Doing so presses (104c in Fig. 6) the foot sole 30 against the orthotic 10 while the middle layer 84 is still in the heat-softened state and can plastically deform. This is done with sufficient pressure and for sufficient time for the orthotic 10 to conform to the shape of the foot sole 30 from above and the shape of the insole 16 from below. This conformity implies a correspondence in shape without implying an actual match in shape. The conformity can entail bending of the middle layer 84. It can further entail areas of the middle layer 84 that are under greater pressure from the sole 30 being thinned out, with the resulting displaced material moving to areas that are subjected to less pressure. The custom-molding process is thus complete.

During the pressing sub-step 104c, the temperature of the middle layer 84 can be higher than the highest temperature the foot can tolerate, by a certain value. This value is related to the insulating properties of the sock 34, the top covering 88 and the upper layer 86. Based on these considerations, the temperature of the middle layer 84 during the pressing sub-step 104c should not exceed about 80°C (176°F).

As indicated above, during the pressing sub-step 104c, the sole is covered and insulated by the customer's own sock.

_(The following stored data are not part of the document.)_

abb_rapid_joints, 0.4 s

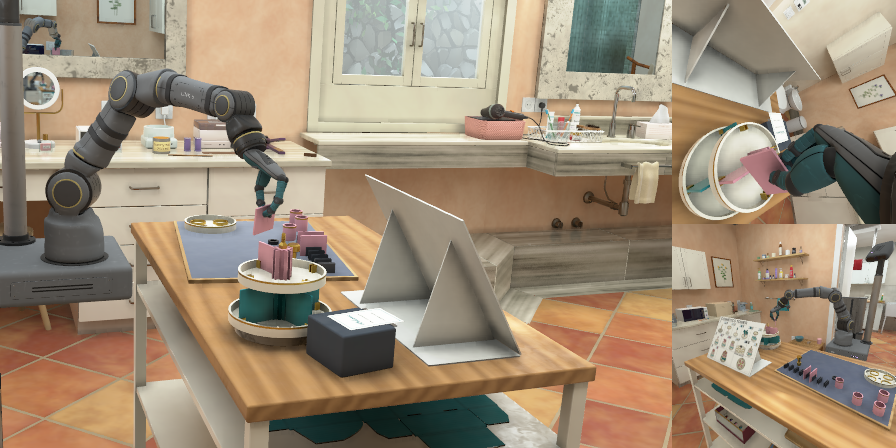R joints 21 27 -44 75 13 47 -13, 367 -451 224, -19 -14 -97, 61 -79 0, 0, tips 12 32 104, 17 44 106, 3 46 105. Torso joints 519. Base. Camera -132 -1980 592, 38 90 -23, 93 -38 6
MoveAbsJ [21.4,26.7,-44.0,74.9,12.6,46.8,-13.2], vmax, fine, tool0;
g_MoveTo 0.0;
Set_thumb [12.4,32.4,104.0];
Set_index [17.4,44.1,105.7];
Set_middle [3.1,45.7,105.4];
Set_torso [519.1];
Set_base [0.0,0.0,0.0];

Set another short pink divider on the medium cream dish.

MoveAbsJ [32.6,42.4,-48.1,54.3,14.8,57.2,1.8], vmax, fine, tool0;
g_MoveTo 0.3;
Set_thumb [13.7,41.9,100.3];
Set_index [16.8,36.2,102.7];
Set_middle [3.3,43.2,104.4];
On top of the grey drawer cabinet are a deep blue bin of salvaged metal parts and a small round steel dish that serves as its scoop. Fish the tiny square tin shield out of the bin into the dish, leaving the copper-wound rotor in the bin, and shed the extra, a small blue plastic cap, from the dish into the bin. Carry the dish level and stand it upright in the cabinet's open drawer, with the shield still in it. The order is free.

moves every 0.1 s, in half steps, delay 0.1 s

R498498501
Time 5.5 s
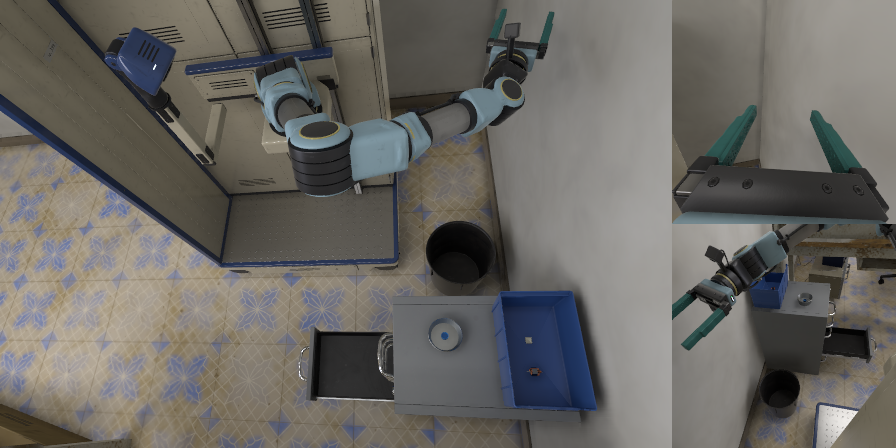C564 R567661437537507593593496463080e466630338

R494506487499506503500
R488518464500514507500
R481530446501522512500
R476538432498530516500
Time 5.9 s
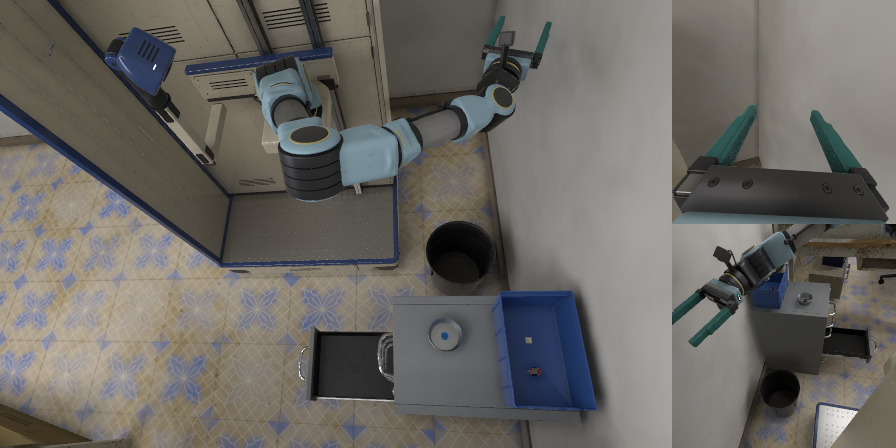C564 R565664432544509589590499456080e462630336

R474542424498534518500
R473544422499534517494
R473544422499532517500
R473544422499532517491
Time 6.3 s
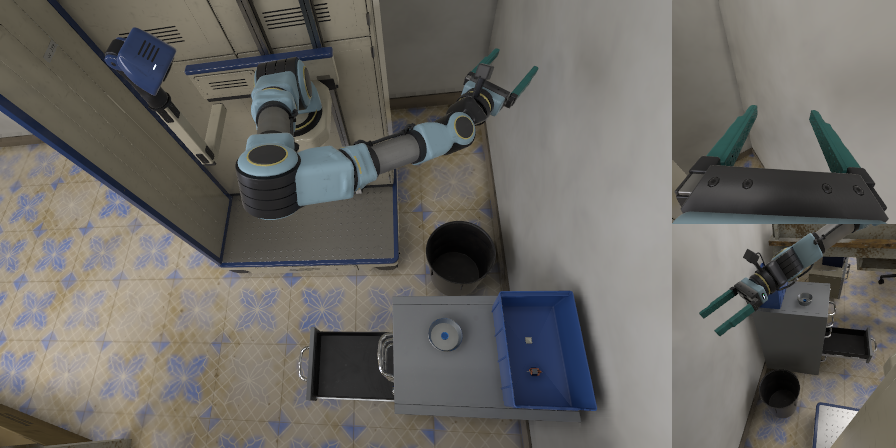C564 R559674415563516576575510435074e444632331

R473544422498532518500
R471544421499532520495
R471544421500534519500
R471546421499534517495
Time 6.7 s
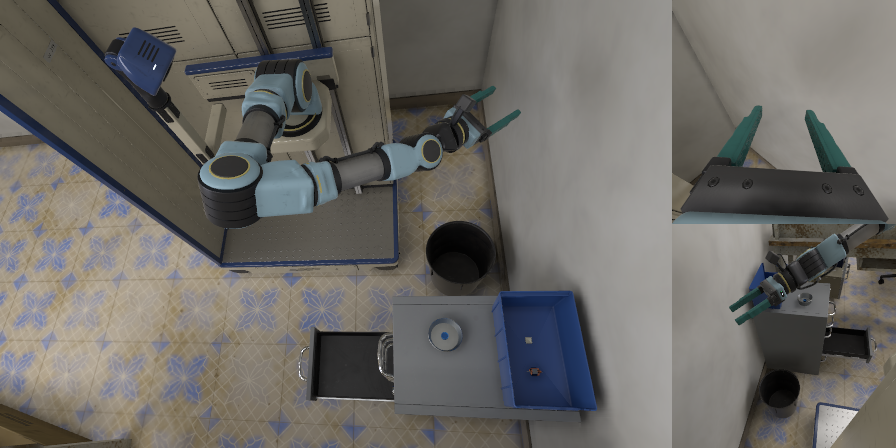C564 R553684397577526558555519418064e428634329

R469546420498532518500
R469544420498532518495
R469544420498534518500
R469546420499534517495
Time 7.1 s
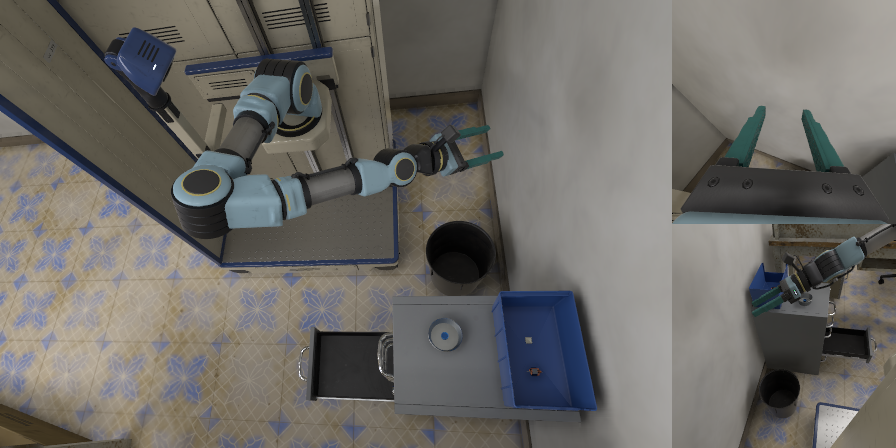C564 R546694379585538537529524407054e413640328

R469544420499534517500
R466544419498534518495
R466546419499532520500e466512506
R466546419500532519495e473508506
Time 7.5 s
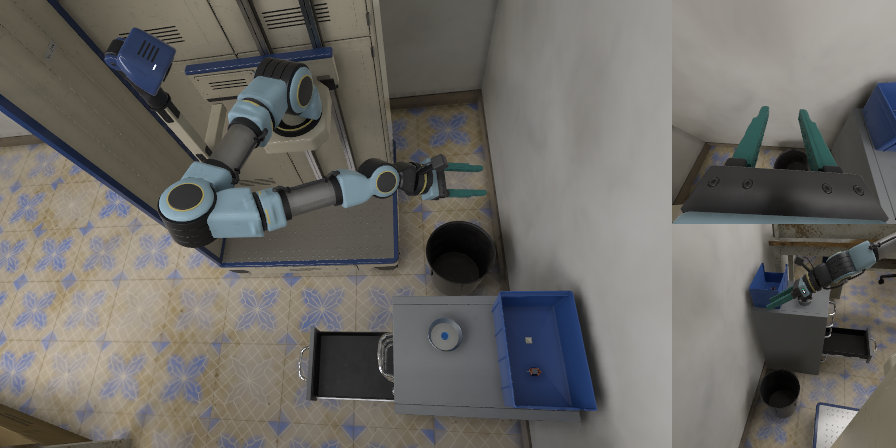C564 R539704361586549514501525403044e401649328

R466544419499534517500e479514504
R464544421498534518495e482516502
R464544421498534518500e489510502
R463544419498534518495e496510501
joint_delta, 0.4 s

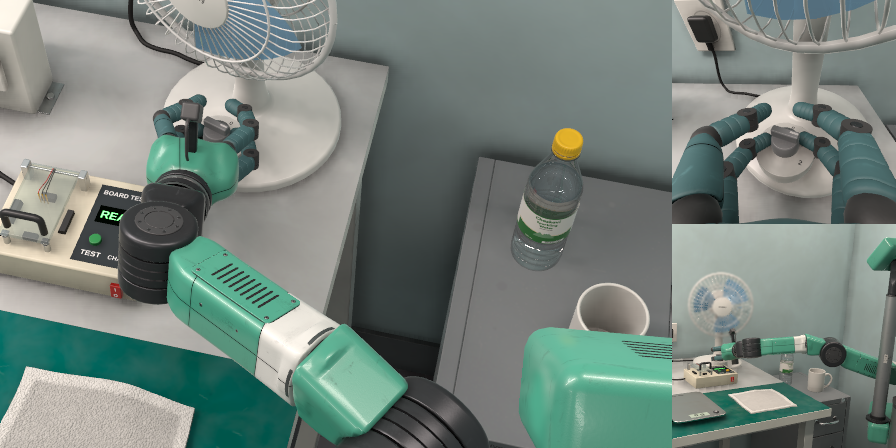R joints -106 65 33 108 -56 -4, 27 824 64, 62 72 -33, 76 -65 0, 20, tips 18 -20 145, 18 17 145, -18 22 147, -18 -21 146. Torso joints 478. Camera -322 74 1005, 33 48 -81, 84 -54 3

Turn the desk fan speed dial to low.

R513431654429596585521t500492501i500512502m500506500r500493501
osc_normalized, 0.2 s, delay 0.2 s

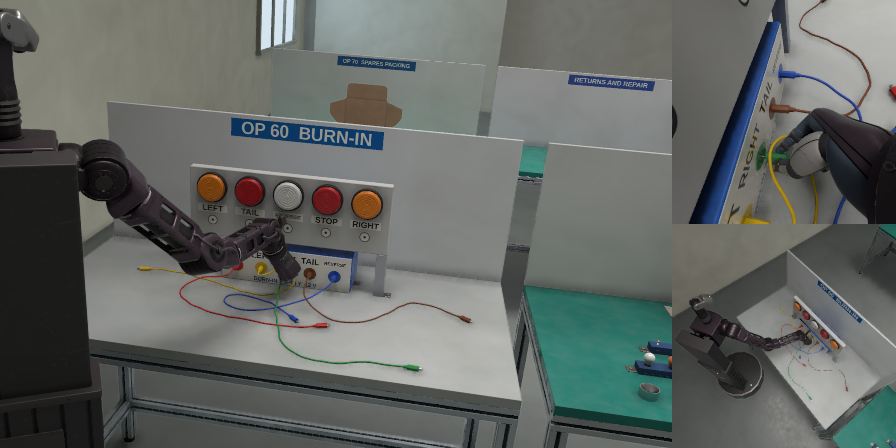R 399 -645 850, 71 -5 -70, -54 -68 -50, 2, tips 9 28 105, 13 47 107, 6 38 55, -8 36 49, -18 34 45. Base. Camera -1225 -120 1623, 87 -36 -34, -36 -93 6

However, the sole can instead be covered by a material with a thickness similar to that of the sock, but with a much higher insulating value than the sock.

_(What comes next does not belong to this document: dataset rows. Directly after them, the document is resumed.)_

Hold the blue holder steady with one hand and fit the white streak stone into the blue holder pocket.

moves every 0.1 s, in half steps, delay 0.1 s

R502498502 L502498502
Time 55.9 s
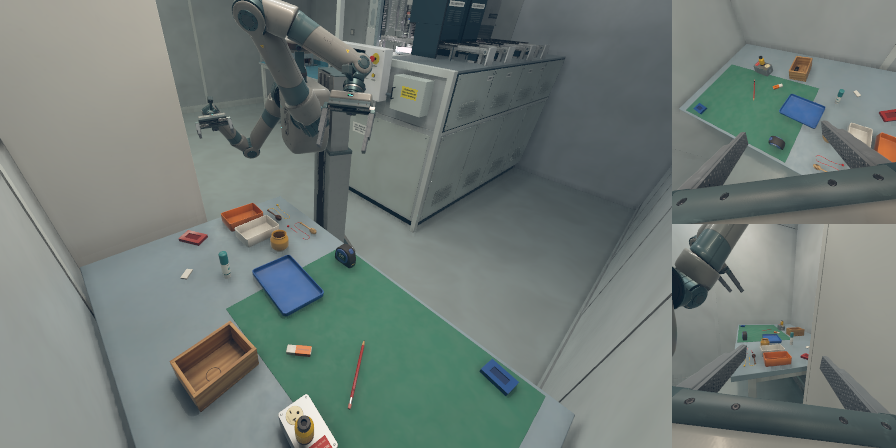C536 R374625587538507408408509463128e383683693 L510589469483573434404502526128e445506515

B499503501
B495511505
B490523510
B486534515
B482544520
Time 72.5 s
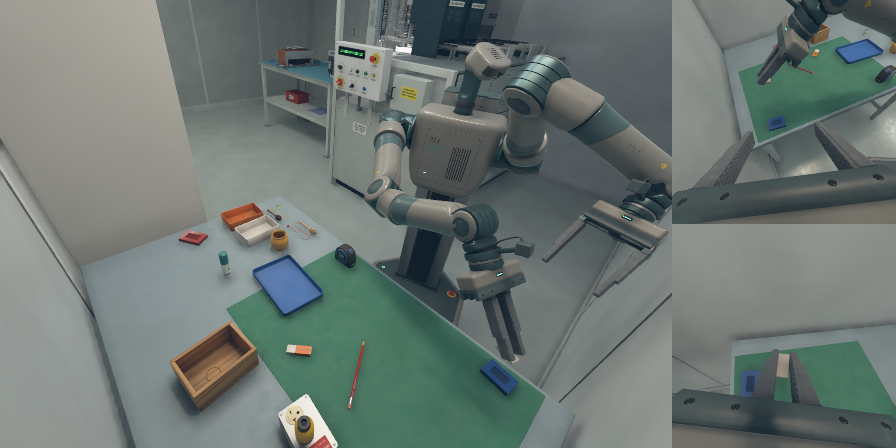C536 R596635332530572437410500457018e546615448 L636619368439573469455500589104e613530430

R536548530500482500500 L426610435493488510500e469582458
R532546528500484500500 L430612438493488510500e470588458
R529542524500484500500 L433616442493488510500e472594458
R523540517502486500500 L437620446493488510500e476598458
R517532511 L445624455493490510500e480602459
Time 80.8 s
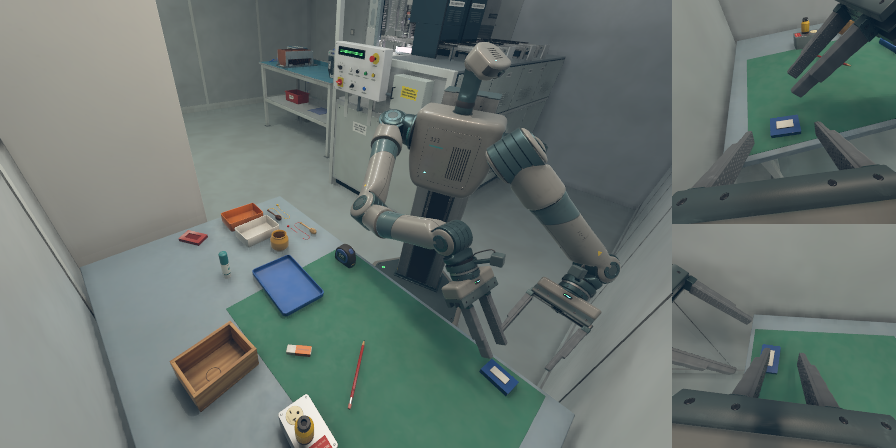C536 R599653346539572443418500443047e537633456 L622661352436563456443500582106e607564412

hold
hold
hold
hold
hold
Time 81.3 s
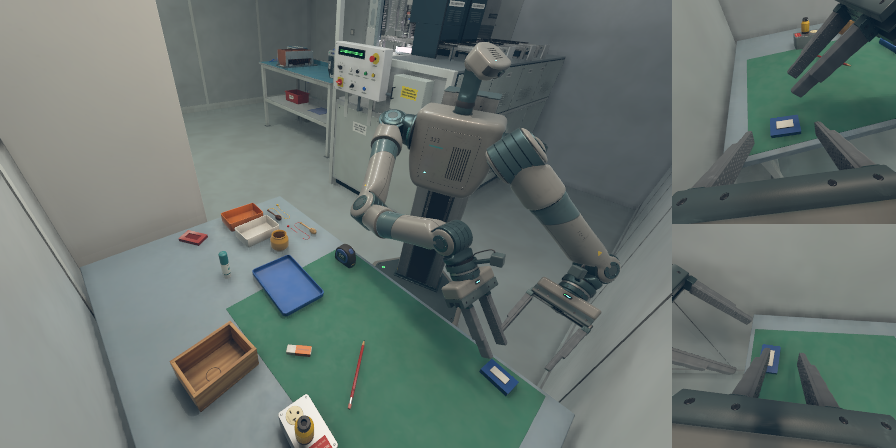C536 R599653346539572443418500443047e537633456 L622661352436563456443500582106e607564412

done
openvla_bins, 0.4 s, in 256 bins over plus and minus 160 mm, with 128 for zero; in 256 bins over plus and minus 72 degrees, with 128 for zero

That would enable the temperature of the middle layer 84 during the pressing sub-step 104c to be correspondingly higher, such as up to 85°C (185°F). The softening temperature of the middle layer 84 could then be up to about 80°C (176°F). Such an insulating material could be a Styrofoam sheet fashioned into the shape of a sock.

The above explanation of the custom molding process 104 includes considerations relating to the molding and softening temperatures of the middle layer 84. These considerations apply also to the molding and softening temperatures of the upper layer 86 if it, too, has a softening temperature and is configured to plastically deform during the custom-molding process.

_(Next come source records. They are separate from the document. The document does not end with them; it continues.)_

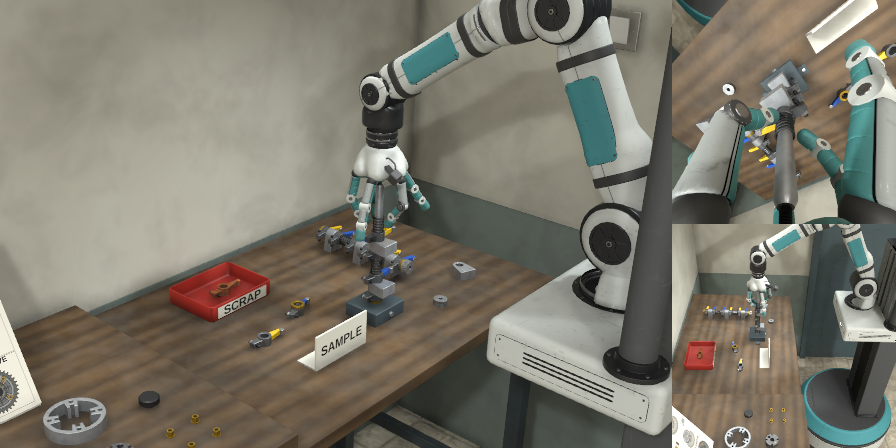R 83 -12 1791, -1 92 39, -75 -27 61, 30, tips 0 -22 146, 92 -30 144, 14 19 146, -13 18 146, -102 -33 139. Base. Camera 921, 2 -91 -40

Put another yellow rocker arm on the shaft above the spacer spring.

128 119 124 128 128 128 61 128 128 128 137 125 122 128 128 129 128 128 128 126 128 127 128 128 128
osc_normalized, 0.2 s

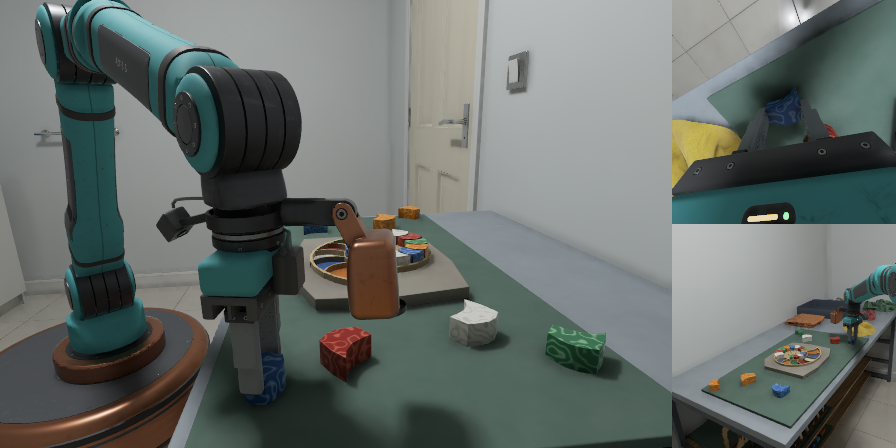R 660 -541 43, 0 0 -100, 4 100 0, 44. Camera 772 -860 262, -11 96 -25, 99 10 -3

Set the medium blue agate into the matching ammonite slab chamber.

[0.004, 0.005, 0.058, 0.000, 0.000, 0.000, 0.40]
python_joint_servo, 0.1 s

As mentioned above, the preferred imaging device 160 (Fig. 8) includes a thermally sensitive material 162 that exhibits a change in color with a change in temperature to yield a thermal footprint 180. Alternatively, the material 162 can be a pressure sensitive material, possibly liquid crystal, that exhibits a change in color with a change in pressure. The resulting footprint 180 would not indicate temperature-related foot characteristics, such as restricted blood flow locations. Also, the customer would not have to remove his socks, because such an alternative imaging device is not based on temperature sensing. The image can fade with time, and the device used again.

This wntten description uses examples to disclose the invention, including the best mode, and also to enable any person skilled in the art to make and use the invention. The patentable scope of the invention is defined by the claims, and may include other examples that occur to those skilled in the art. Such other examples are intended to be within the scope of the claims if they have elements that do not differ from the literal language of the claims, or if they include equivalent structural elements with insubstantial differences from the literal language of the claims.